Dispensable.

I agree but I'm not going to suggest it and it seem as though I am just bargaining for a way to still be in his life. The cynic in me says that once he is yearning for "a bit of strange", he might start to think he should work on his jealousy. That will be too late for me and him though. We could never have what we had, I simply couldn't trust him.
 
Oh and I think it was a case of her thinking that she is recently back on the market, and being monogamous with someone right away probably isn't the best idea anyway so she kind of went with it.
 
Thought I'd update this. Well, Frank lasted about the months with monogamy. From what he says, he was integrated far too quickly into the life of this woman and her child and it all went shit shaped. We remained in contact and are now seeing each other again as friends (with benefits). We still get on awesomely well but a friendship model will be the best thing for us since he is prone to make these U Turns. It's best we just take sex off the cards if/when he gets into another monogamous relationship.
 
Sounds reasonable.
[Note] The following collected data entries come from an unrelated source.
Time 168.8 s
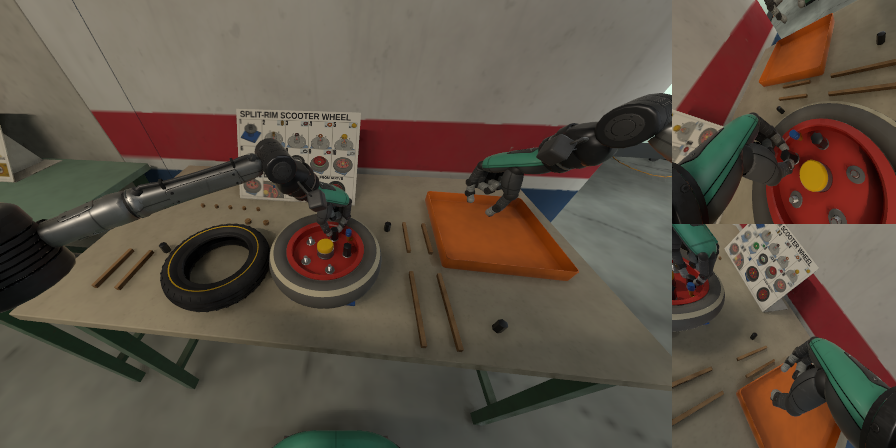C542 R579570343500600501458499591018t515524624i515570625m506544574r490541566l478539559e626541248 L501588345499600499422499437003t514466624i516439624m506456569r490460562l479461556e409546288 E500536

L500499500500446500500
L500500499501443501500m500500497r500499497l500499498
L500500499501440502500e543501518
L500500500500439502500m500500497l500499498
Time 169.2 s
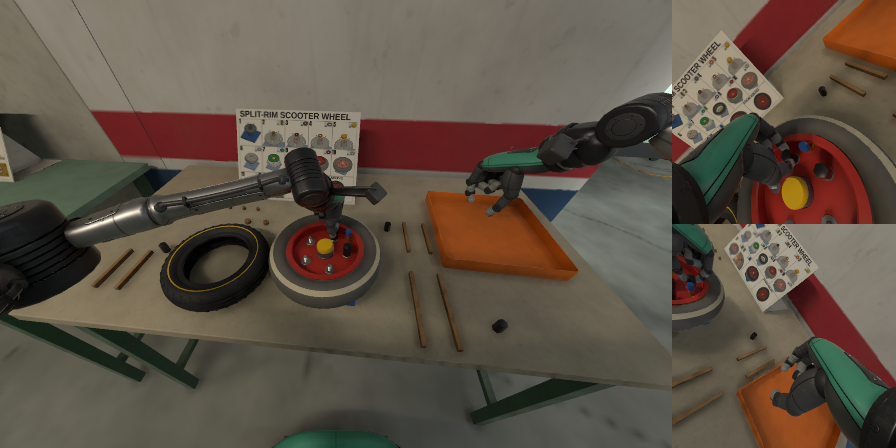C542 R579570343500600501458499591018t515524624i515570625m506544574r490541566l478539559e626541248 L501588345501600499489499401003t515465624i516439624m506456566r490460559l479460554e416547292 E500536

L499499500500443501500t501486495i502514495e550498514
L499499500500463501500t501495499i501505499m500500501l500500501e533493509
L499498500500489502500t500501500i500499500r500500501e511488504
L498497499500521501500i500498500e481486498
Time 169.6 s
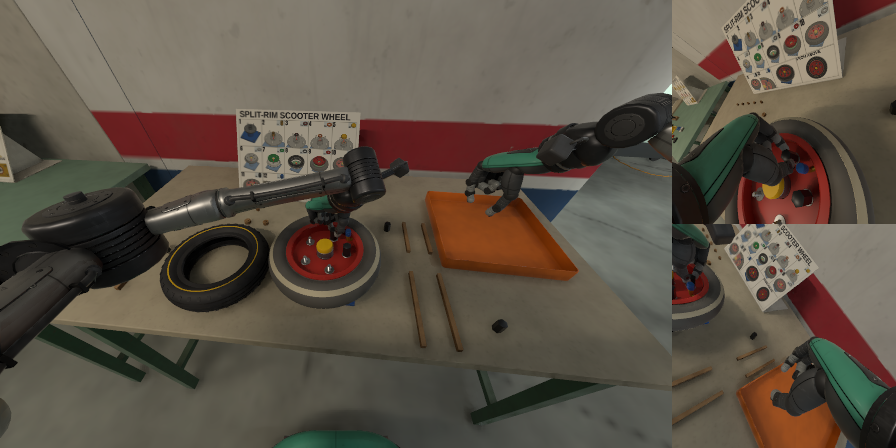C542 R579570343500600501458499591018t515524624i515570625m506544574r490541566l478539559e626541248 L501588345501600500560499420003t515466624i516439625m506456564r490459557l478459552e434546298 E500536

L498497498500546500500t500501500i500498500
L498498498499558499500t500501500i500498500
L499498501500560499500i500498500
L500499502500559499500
Now that you know his proclivity towards flighty-ness, you can enjoy the connection you do have. Glad you figured out a way to remain friends by reframing the relationship.
 
I just read through this from the beginning and it seems that you've already done what I was going to suggest. Have a relationship with him on your terms rather than waiting on him to decide what those terms are going to be. A friendship where sex may or may not be on the table at any particular time sounds very healthy.